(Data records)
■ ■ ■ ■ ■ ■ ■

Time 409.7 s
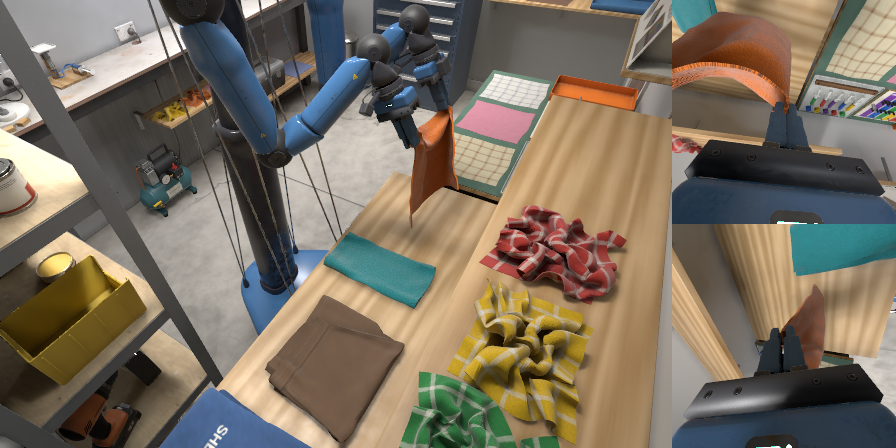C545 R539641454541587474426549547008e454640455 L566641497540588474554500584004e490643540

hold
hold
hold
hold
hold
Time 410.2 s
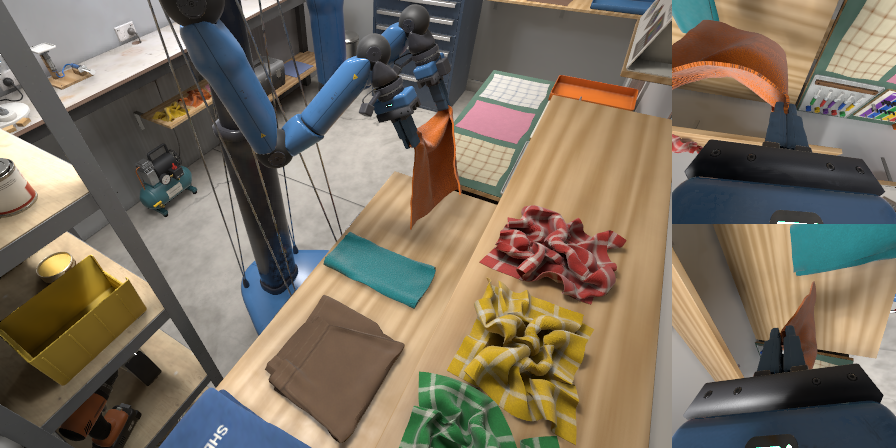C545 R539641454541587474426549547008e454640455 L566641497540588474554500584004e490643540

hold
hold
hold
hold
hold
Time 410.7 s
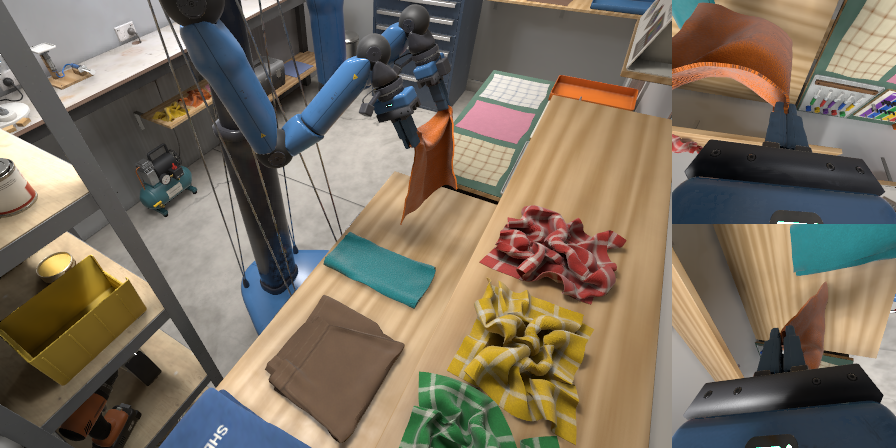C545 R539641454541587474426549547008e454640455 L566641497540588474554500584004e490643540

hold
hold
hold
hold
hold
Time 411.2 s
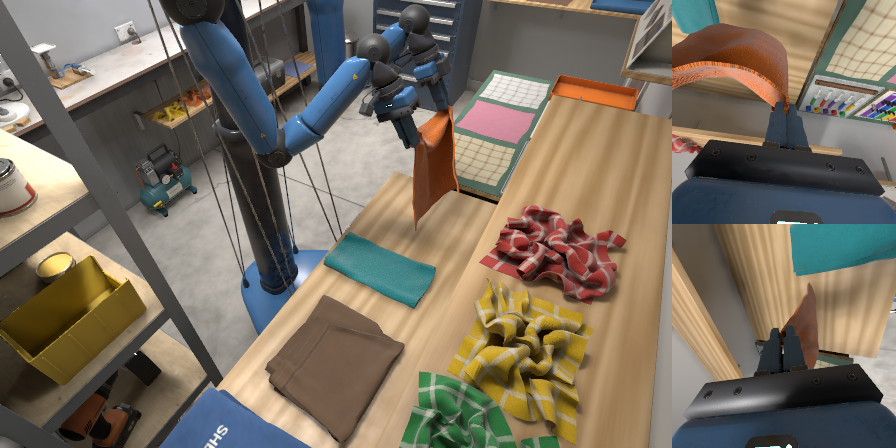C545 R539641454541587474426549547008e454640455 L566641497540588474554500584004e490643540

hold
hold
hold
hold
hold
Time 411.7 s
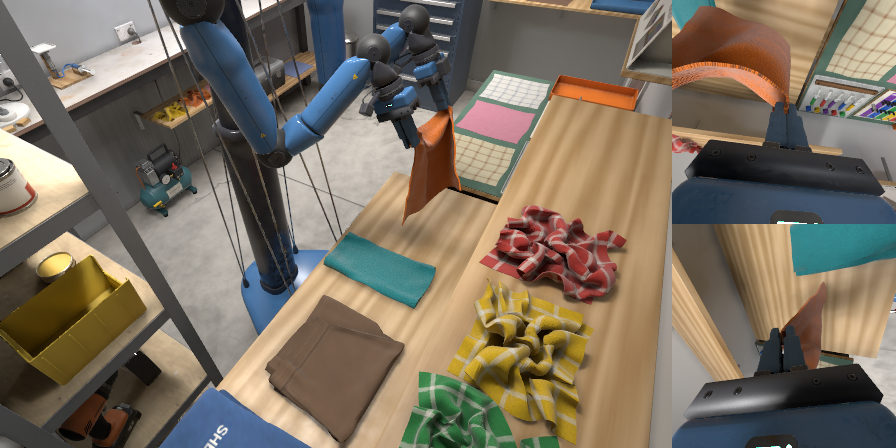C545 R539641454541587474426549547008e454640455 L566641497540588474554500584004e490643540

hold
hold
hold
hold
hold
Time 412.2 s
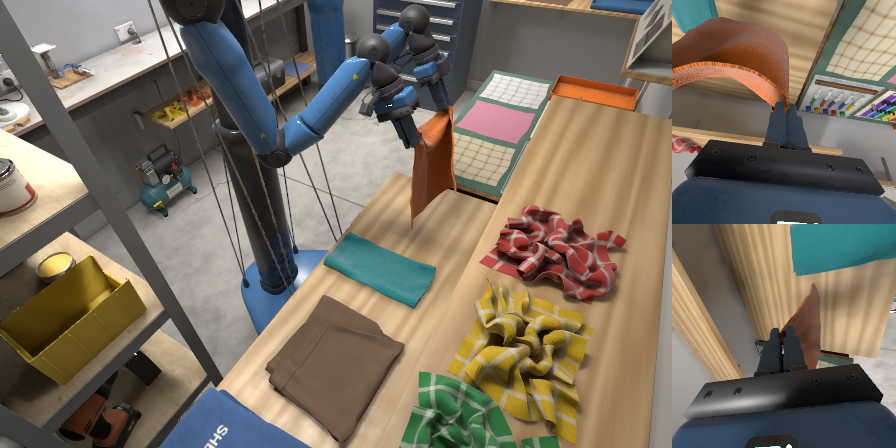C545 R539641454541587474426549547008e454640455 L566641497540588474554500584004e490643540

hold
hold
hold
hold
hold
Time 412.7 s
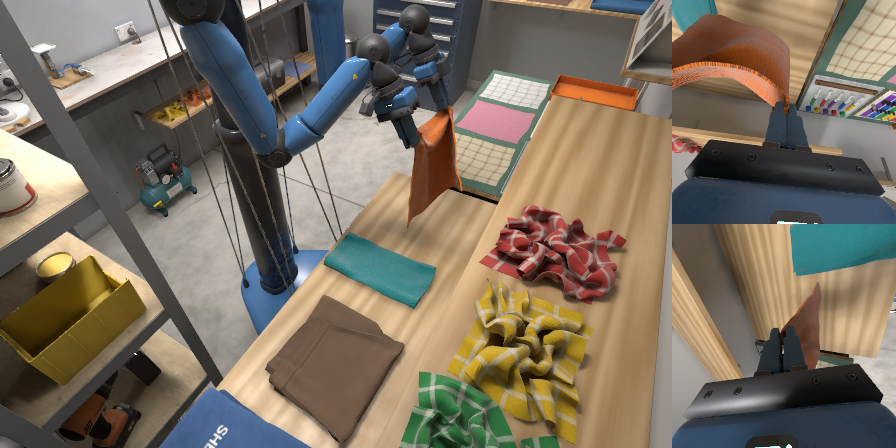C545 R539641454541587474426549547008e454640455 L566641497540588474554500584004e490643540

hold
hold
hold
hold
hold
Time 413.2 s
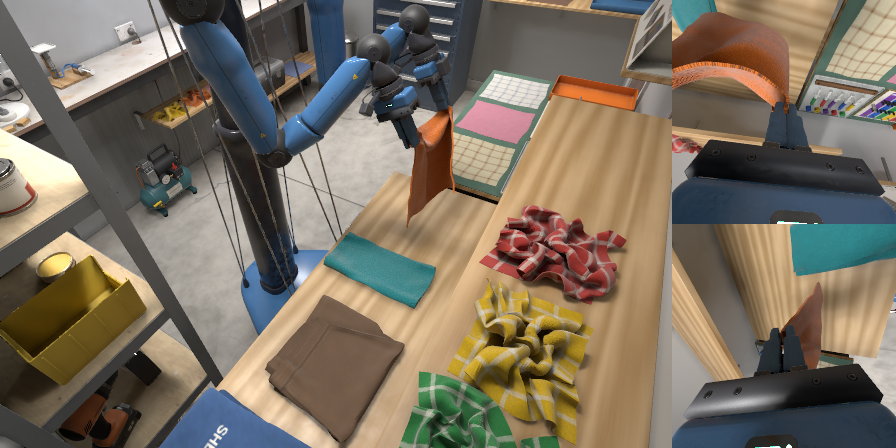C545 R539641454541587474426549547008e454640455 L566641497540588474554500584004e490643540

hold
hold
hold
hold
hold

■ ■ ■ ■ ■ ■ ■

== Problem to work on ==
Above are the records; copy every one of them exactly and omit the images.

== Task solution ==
Time 409.7 s
C545 R539641454541587474426549547008e454640455 L566641497540588474554500584004e490643540

hold
hold
hold
hold
hold
Time 410.2 s
C545 R539641454541587474426549547008e454640455 L566641497540588474554500584004e490643540

hold
hold
hold
hold
hold
Time 410.7 s
C545 R539641454541587474426549547008e454640455 L566641497540588474554500584004e490643540

hold
hold
hold
hold
hold
Time 411.2 s
C545 R539641454541587474426549547008e454640455 L566641497540588474554500584004e490643540

hold
hold
hold
hold
hold
Time 411.7 s
C545 R539641454541587474426549547008e454640455 L566641497540588474554500584004e490643540

hold
hold
hold
hold
hold
Time 412.2 s
C545 R539641454541587474426549547008e454640455 L566641497540588474554500584004e490643540

hold
hold
hold
hold
hold
Time 412.7 s
C545 R539641454541587474426549547008e454640455 L566641497540588474554500584004e490643540

hold
hold
hold
hold
hold
Time 413.2 s
C545 R539641454541587474426549547008e454640455 L566641497540588474554500584004e490643540

hold
hold
hold
hold
hold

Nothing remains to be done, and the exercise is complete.